Introduction
Accurate diagnosis of orofacial pain (OFP) is essential for appropriate patient management in primary and secondary care. Acquisition of a detailed pain history and examination directs diagnoses and treatment [
1]. However, diagnosis of OFP is complex. Certain types of OFP are musculoskeletal in origin, such as temporomandibular disorders (TMD), others are neuropathic, such as trigeminal neuralgia (TN) and nerve injury-post dental extraction, whereas some have an unknown aetiology, such as chronic (persistent) idiopathic facial pain (CIFP). Mixed pain syndromes may also exist, where, rather than a binary distinction, pain may exist on a continuum of ‘more or less neuropathic’ [
2,
3]. Due to a limited understanding of the pathophysiology of these processes, and the possibility of multiple OFP diagnoses occurring within the same patient, misdiagnosis and inappropriate referral of these patients is common, particularly for non-specialist clinicians [
4,
5]. The management of musculoskeletal compared to neuropathic origin varies. For example, though commonly prescribed in primary and secondary care, non-steroidal anti-inflammatory medications are not recommended for neuropathic pain [
6]. Moreover, the management of neuropathic pain is challenging, as patients are frequently unresponsive to drug treatment [
7]. Earlier recognition and distinction of the aetiology of OFP in patients is needed, particularly due to the substantial patient burden and interference with daily living that some diagnoses may have [
8].
Patient-completed screening questionnaires may supplement the recognition and clinical diagnosis of OFP in a variety of settings. These are paper-based or electronic tools that are easily administered to patients. In differentiating between common dental conditions and unknown OFP diagnoses [
9], screening questionnaires may be useful for the earlier triaging of OFP patients to appropriate secondary or tertiary care pathways.
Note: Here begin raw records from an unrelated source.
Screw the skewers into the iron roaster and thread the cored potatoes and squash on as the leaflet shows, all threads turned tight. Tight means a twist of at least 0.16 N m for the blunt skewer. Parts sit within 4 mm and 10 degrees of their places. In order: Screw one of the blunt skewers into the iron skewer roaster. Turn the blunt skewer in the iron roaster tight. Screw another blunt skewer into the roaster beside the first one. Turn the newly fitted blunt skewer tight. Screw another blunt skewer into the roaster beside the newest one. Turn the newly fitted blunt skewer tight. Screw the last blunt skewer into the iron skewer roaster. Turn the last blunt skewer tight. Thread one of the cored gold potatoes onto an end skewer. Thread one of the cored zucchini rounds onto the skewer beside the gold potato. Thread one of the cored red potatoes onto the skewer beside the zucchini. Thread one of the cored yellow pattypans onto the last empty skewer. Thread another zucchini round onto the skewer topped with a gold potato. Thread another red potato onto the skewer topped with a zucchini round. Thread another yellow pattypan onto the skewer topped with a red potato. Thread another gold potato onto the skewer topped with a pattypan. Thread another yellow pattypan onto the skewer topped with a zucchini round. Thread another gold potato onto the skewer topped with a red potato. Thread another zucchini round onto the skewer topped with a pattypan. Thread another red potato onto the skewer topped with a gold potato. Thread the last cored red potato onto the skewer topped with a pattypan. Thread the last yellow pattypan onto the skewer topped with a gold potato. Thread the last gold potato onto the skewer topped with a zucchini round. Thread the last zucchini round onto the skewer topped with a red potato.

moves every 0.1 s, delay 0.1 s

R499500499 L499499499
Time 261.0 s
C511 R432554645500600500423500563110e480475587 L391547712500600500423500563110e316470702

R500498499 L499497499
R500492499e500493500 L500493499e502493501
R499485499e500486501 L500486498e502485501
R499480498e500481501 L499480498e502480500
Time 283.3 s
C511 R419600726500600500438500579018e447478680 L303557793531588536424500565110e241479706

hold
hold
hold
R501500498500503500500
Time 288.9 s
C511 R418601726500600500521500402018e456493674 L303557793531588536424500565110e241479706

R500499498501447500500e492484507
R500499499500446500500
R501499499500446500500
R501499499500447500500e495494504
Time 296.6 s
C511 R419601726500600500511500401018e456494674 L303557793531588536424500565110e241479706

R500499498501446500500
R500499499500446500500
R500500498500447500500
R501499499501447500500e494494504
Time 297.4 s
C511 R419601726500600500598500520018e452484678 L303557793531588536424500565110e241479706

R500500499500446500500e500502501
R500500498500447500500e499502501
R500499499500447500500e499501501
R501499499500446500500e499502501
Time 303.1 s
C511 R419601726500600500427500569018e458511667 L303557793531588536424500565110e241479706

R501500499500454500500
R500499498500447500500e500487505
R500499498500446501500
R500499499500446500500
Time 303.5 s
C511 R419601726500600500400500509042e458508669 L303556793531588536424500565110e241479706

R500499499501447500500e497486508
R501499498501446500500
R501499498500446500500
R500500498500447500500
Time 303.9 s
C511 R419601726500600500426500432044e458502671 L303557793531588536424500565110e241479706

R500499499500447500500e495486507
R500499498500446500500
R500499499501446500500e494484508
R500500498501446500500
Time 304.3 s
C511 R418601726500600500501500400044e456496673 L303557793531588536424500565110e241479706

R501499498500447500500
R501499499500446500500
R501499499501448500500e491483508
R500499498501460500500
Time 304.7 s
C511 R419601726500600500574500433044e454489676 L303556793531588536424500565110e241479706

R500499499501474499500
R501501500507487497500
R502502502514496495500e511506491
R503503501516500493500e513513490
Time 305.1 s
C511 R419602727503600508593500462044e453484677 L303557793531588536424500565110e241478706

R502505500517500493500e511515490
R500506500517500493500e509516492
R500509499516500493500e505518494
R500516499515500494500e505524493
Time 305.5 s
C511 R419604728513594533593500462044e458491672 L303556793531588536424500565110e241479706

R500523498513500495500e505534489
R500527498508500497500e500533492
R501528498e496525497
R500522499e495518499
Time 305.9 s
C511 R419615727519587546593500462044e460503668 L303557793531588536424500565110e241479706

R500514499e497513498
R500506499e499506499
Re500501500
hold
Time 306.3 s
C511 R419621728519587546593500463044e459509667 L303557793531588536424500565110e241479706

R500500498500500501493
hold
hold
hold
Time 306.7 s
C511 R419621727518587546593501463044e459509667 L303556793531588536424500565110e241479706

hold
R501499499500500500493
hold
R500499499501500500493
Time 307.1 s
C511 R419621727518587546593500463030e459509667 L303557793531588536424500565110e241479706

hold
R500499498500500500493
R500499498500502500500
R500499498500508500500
However, it is important that these tools are validated for use in different settings, including primary or secondary care and epidemiological surveys. Such screening questionnaires may also be available to patients to complete and score over the internet, with no input from health care professionals, which adds to the importance of determining if they can accurately recognise different OFP diagnoses.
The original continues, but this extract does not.